19

I understand the proof that $$Var(aX+bY) = a^2Var(X) +b^2Var(Y) + 2abCov(X,Y), $$ but I don't understand how to prove the generalization to arbitrary linear combinations.

Let $a_i$ be scalars for $i\in {1,\dots ,n}$ so we have a vector $\underline a$, and $\underline X = X_i,\dots ,X_n$ be a vector of correlated random variables. Then $$ Var(a_1X_1 + \dots +a_nX_n) = \sum_{i=1}^n a_i^2 \sigma_i^2 + 2 \sum_{i=1}^n \sum_{j>i}^n a_i a_j \text{ Cov}(X_i,X_j)$$ How do we prove this?
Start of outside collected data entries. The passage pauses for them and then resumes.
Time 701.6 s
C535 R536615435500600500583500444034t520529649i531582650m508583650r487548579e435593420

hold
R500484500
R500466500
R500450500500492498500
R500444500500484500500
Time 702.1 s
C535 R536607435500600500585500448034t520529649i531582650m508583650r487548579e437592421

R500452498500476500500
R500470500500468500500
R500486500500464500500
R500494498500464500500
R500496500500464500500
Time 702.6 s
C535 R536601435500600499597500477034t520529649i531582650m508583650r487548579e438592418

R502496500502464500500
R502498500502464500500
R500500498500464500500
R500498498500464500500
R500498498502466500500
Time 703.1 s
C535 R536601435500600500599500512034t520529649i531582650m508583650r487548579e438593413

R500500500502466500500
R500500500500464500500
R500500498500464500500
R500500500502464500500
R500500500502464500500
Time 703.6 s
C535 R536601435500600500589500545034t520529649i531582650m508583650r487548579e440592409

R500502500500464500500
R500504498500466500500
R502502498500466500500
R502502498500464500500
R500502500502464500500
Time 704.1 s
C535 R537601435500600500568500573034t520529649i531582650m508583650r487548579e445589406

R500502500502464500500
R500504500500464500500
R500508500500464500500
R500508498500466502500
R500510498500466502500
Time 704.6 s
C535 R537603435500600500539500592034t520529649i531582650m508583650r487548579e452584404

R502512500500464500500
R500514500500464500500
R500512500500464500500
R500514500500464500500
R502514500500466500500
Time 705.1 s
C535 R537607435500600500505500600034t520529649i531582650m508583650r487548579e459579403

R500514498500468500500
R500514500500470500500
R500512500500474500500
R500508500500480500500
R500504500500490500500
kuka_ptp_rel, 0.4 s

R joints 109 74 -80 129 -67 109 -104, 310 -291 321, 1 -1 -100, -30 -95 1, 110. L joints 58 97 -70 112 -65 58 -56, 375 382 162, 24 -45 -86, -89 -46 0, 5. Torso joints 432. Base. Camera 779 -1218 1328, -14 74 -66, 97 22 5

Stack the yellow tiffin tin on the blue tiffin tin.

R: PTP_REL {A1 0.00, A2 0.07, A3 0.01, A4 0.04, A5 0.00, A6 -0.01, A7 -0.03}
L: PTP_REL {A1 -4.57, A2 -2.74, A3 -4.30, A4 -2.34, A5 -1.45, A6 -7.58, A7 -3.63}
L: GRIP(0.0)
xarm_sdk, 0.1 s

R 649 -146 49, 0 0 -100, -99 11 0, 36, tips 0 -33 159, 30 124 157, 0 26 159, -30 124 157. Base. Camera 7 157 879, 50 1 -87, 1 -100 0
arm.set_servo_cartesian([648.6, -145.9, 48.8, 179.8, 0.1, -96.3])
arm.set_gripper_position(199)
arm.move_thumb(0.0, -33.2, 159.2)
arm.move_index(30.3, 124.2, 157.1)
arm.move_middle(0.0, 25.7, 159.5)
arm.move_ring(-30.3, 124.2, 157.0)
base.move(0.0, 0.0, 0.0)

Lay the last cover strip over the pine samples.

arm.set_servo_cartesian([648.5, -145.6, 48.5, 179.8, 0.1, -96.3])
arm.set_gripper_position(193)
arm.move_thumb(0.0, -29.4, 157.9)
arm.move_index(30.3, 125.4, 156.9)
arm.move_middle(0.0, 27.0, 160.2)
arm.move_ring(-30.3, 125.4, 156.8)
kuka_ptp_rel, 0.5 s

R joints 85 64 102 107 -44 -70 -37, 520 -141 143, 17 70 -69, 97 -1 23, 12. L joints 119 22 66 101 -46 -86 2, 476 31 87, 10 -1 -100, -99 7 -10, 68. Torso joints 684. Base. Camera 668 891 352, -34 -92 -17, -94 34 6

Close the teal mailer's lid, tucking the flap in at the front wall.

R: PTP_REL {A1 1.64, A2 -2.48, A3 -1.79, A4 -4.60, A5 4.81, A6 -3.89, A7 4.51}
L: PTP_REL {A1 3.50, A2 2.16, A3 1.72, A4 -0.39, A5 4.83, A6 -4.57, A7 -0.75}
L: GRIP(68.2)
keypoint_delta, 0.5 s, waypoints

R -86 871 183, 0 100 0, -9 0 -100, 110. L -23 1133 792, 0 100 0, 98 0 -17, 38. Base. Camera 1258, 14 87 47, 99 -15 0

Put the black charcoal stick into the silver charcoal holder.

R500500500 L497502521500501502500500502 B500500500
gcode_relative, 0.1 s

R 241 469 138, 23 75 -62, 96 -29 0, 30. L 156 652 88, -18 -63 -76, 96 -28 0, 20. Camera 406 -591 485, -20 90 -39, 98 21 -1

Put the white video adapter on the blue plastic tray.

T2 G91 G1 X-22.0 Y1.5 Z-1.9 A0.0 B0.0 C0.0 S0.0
I imagine there are proofs in the summation notation and in vector notation.

utobi
  • 11,726
Hatshepsut
  • 1,699

5 Answers5

28

This is just an exercise in applying basic properties of sums, the linearity of expectation, and definitions of variance and covariance

\begin{align} \operatorname{var}\left(\sum_{i=1}^n a_i X_i\right) &= E\left[\left(\sum_{i=1}^n a_i X_i\right)^2\right] - \left(E\left[\sum_{i=1}^n a_i X_i\right]\right)^2 &\scriptstyle{\text{one definition of variance}}\\ &= E\left[\sum_{i=1}^n\sum_{j=1}^n a_i a_j X_iX_j\right] - \left(E\left[\sum_{i=1}^n a_i X_i\right]\right)^2 &\scriptstyle{\text{basic properties of sums}}\\ &= \sum_{i=1}^n\sum_{j=1}^n a_i a_j E[X_iX_j] - \left(\sum_{i=1}^n a_i E[X_i]\right)^2 &\scriptstyle{\text{linearity of expectation}}\\ &= \sum_{i=1}^n\sum_{j=1}^n a_i a_j E[X_iX_j] - \sum_{i=1}^n \sum_{j=1}^n a_ia_j E[X_i]E[X_j] &\scriptstyle{\text{basic properties of sums}}\\ &= \sum_{i=1}^n\sum_{j=1}^n a_i a_j \left(E[X_iX_j] - E[X_i]E[X_j]\right)&\scriptstyle{\text{combine the sums}}\\ &= \sum_{i=1}^n\sum_{j=1}^n a_i a_j\operatorname{cov}(X_i,X_j) &\scriptstyle{\text{apply a definition of covariance}}\\ &= \sum_{i=1}^n a_i^2\operatorname{var}(X_i) + 2\sum_{i=1}^n \sum_{j\colon j > i}^n a_ia_j\operatorname{cov}(X_i,X_j) &\scriptstyle{\text{re-arrange sum}}\\ \end{align} Note that in that last step, we have also identified $\operatorname{cov}(X_i,X_i)$ as the variance $\operatorname{var}(X_i)$.

Dilip Sarwate
  • 46,658
9

You can actually do it by recursion without using matrices:

Take the result for $\text{Var}(a_1X_1+Y_1)$ and let $Y_1=a_2X_2+Y_2$.

$\text{Var}(a_1X_1+Y_1)$

$\qquad=a_1^2\text{Var}(X_1)+2a_1\text{Cov}(X_1,Y_1)+\text{Var}(Y_1)$

$\qquad=a_1^2\text{Var}(X_1)+2a_1\text{Cov}(X_1,a_2X_2+Y_2)+\text{Var}(a_2X_2+Y_2)$

$\qquad=a_1^2\text{Var}(X_1)+2a_1a_2\text{Cov}(X_1,X_2)+2a_1\text{Cov}(X_1,Y_2)+\text{Var}(a_2X_2+Y_2)$

Then keep substituting $Y_{i-1}=a_iX_i+Y_i$ and using the same basic results, then at the last step use $Y_{n-1}=a_nX_n$

With vectors (so the result must be scalar):

$\text{Var}(a'\,X)=a'\,\text{Var}(X)\,a$

Or with a matrix (the result will be a variance-covariance matrix):

$\text{Var}(A\,X)=A\,\text{Var}(X)\,A'$

This has the advantage of giving covariances of the various linear combinations whose coefficients are the rows of $A$ on the off-diagonal elements in the result.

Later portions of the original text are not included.